Adversarial vs Safety: transparency is the decisive lever¶
| Info Condition | Nuclear Rate | Divergence | Welfare |
|---|---|---|---|
| Sym Low (0.2/0.2) | 90% | 0.707 | -279.9 |
| Sym High (0.8/0.8) | 0% | 0.058 | 68.9 |
| Asym (0.9/0.2) | 0% | 0.000 | 85.3 |
| Extreme Asym (0.95/0.1) | 0% | 0.000 | 84.6 |
This is the headline result. When both sides are blind, the adversarial agent (Mistral) escalates to nuclear 90% of the time. But give either side good intelligence and nuclear rate drops to 0% with near-zero divergence. The safety-trained Claude uses accurate information to consistently de-escalate. The asymmetric conditions (safety agent sees clearly) are the most stable of all, with divergence at exactly 0.000.

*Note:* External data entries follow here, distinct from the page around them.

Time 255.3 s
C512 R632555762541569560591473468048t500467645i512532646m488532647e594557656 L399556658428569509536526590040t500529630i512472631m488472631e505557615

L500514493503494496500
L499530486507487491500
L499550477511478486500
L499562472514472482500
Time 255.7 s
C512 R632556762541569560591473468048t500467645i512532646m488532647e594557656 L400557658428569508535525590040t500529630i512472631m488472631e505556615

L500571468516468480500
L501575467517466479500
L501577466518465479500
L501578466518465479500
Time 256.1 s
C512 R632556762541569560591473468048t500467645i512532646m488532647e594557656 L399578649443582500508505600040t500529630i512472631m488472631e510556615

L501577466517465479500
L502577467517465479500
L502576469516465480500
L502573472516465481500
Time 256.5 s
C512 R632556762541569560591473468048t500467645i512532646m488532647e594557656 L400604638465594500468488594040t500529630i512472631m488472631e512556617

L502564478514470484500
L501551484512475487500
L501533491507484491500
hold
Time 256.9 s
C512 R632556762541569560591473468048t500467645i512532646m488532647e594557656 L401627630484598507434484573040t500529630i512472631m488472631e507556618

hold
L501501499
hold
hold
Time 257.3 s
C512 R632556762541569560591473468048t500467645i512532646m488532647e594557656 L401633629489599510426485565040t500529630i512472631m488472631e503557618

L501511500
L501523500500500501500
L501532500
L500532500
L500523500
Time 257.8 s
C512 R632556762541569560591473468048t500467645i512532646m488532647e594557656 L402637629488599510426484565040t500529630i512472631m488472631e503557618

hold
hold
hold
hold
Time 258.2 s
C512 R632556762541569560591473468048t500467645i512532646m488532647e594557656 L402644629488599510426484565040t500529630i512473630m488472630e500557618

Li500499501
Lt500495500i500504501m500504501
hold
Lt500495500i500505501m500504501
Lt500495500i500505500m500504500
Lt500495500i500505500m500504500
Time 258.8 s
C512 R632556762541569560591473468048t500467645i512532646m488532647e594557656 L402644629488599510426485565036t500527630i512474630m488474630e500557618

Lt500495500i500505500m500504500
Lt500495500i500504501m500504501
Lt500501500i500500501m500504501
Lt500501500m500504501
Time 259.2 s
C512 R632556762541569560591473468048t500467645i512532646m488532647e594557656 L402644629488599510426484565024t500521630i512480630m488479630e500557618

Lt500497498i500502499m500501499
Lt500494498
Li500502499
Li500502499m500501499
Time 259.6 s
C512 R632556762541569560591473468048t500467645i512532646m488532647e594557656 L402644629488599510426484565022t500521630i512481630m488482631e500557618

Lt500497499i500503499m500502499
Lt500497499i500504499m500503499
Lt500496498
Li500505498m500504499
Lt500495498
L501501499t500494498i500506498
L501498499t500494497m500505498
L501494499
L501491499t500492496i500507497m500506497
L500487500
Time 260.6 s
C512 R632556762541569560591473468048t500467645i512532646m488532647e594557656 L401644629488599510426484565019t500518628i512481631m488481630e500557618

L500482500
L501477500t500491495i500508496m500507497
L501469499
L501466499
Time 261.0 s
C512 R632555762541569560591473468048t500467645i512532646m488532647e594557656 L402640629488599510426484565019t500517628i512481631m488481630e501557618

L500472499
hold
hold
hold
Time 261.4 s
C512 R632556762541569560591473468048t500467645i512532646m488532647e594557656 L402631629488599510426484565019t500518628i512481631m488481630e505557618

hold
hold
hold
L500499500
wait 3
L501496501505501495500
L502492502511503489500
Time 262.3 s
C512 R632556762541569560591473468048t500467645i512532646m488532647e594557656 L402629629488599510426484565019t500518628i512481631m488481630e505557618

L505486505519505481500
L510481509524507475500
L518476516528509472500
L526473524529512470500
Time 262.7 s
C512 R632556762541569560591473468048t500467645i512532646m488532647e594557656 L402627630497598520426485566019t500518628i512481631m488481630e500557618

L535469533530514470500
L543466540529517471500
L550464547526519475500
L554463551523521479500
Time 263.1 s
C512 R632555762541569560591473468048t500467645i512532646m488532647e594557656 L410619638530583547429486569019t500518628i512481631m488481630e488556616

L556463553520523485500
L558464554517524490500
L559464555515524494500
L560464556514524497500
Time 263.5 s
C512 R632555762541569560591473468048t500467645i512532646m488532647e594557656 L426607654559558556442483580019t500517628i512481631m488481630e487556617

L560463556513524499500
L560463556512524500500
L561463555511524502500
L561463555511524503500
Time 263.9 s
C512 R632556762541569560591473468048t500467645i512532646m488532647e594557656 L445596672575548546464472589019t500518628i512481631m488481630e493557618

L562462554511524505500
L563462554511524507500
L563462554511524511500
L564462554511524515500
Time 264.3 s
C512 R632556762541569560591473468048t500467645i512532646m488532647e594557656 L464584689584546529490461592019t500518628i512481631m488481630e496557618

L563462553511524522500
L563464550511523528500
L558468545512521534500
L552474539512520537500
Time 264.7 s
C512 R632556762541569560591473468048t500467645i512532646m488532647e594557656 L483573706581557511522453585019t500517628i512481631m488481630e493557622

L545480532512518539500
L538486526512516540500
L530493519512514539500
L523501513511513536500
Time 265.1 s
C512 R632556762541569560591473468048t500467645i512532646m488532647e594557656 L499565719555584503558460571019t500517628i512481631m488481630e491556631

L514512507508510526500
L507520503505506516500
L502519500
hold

Hawk vs Dove: transparency is irrelevant¶
| Info Condition | Nuclear Rate | Divergence | Welfare |
|---|---|---|---|
| All conditions | 0% | 0.000 | 82.5-86.8 |
The dove-prompted Llama 70B always de-escalates regardless of information quality. Hawk vs Dove produces 0% nuclear across all 40 runs. The behavioral disposition dominates — transparency can't make things worse when one side unconditionally cooperates.
Key findings¶
-
Transparency amplifies existing dispositions. It helps safety-trained models de-escalate and doesn't change unconditional cooperators. The effect size depends on what the agent does with accurate information.
-
Mutual blindness is catastrophic for adversarial pairings. 90% nuclear rate when adversarial meets safety-trained under fog. Information quality is the difference between war and peace in adversarial scenarios.
-
One-sided transparency only helps when the informed agent is safety-trained. Default-vs-Default at 0.9/0.2 performs the same as 0.2/0.2. The informed agent knows the truth but doesn't consistently use it for de-escalation.
-
Extreme asymmetry creates a stabilizing effect. At 0.95/0.1, even Default agents stabilize (10% nuclear). When one side's information advantage is overwhelming, it appears to create enough confidence to avoid preemptive escalation.
Connection to markets and safety¶
This mirrors Kyle's (1985) insight about information asymmetry in markets. The "informed trader" (high intelligence quality agent) can either exploit or stabilize, depending on their objective function. Safety-trained models act like market makers who use private information to narrow spreads. Adversarial models act like informed traders who exploit the uninformed.
Reproduce it¶
Results cached in runs/escalation_asymmetric_info/checkpoint.json. Plots regenerate from cache. Full run artifacts available in swarm-artifacts.
Disclaimer: This post uses financial market concepts as analogies for AI safety research. Nothing here constitutes financial advice, investment recommendations, or endorsement of any trading strategy.